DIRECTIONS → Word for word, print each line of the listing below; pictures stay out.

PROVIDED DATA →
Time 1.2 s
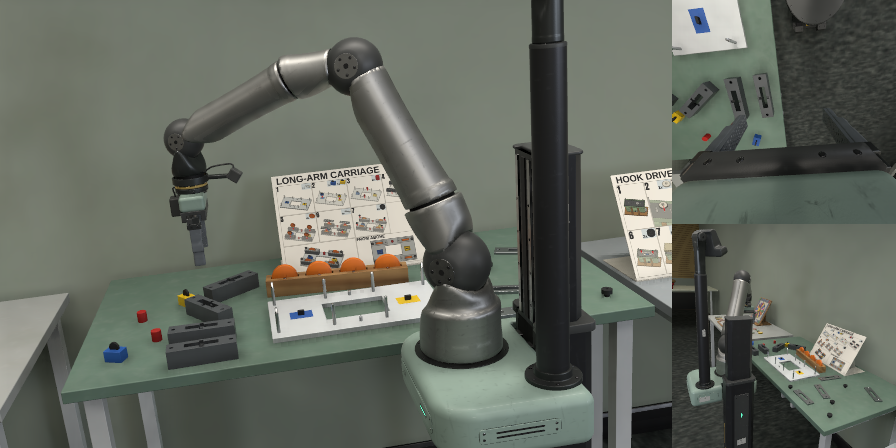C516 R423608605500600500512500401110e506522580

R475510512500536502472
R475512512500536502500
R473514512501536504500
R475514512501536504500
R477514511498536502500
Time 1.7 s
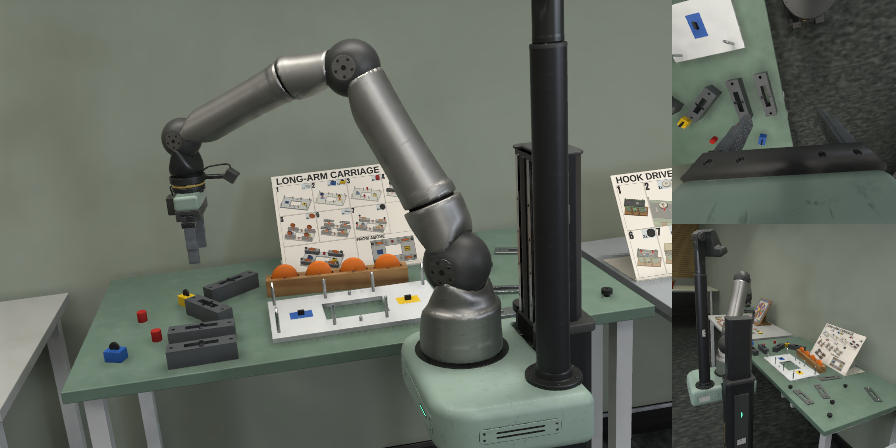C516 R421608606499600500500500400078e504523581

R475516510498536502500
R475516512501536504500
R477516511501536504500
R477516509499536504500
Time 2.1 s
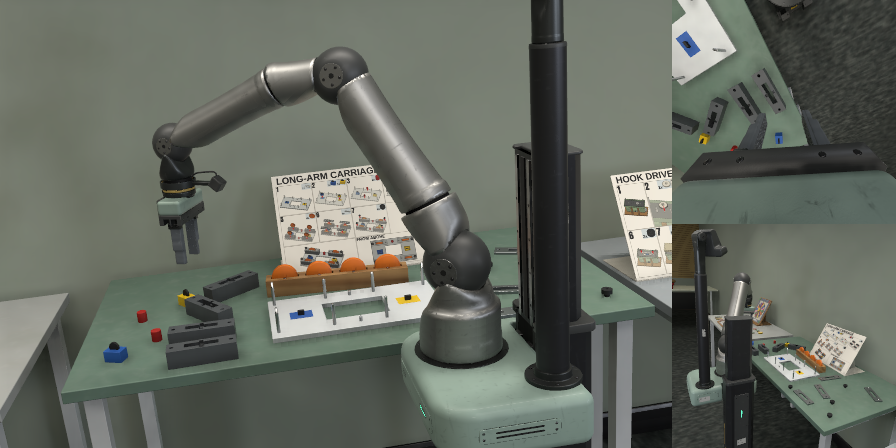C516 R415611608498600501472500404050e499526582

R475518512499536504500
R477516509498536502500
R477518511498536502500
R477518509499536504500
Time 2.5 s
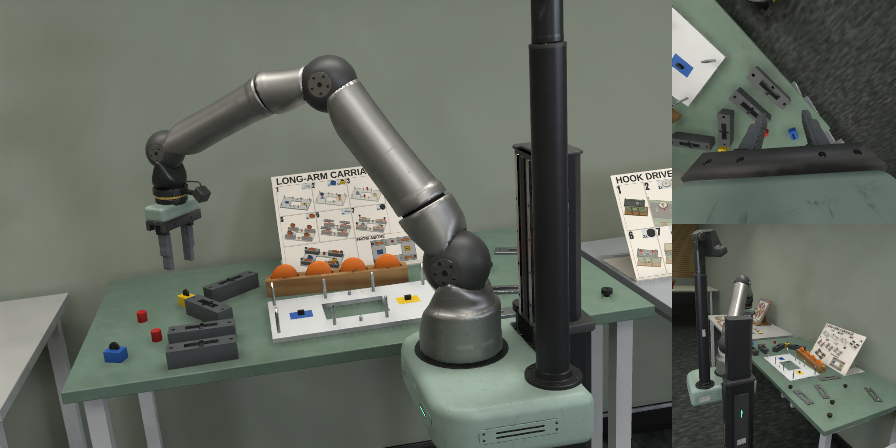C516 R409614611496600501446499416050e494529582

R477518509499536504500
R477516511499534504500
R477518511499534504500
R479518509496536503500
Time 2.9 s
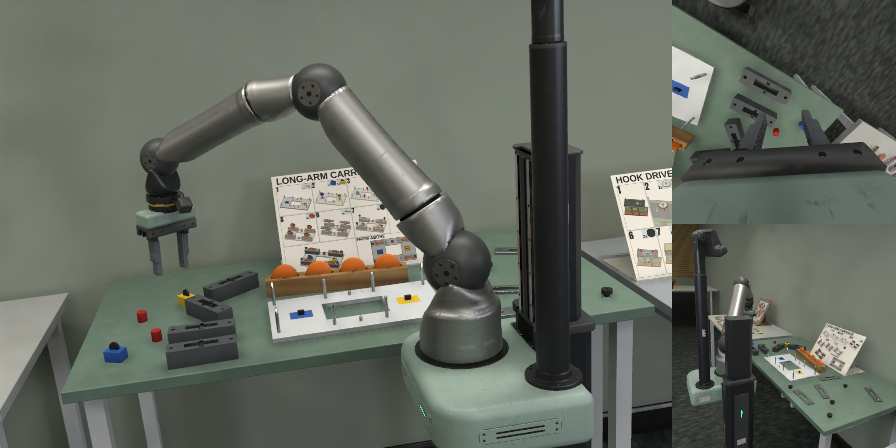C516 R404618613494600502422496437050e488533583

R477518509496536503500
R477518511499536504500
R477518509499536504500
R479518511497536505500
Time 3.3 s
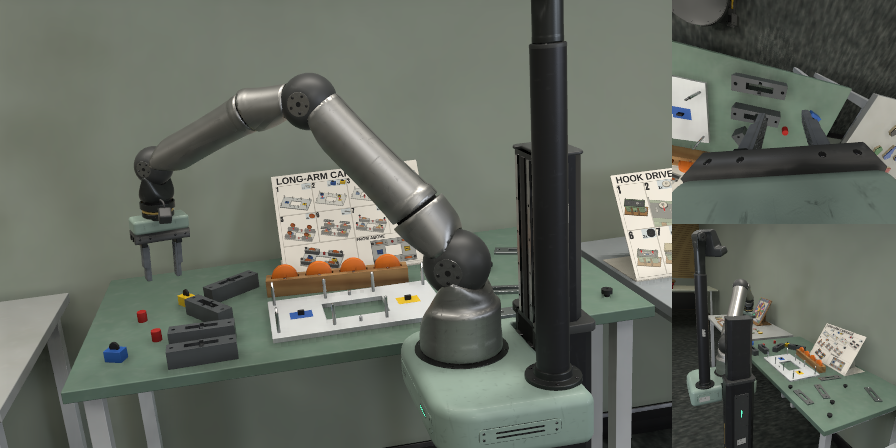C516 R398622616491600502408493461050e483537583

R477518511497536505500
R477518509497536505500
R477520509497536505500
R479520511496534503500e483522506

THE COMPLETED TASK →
Time 1.2 s
C516 R423608605500600500512500401110e506522580

R475510512500536502472
R475512512500536502500
R473514512501536504500
R475514512501536504500
R477514511498536502500
Time 1.7 s
C516 R421608606499600500500500400078e504523581

R475516510498536502500
R475516512501536504500
R477516511501536504500
R477516509499536504500
Time 2.1 s
C516 R415611608498600501472500404050e499526582

R475518512499536504500
R477516509498536502500
R477518511498536502500
R477518509499536504500
Time 2.5 s
C516 R409614611496600501446499416050e494529582

R477518509499536504500
R477516511499534504500
R477518511499534504500
R479518509496536503500
Time 2.9 s
C516 R404618613494600502422496437050e488533583

R477518509496536503500
R477518511499536504500
R477518509499536504500
R479518511497536505500
Time 3.3 s
C516 R398622616491600502408493461050e483537583

R477518511497536505500
R477518509497536505500
R477520509497536505500
R479520511496534503500e483522506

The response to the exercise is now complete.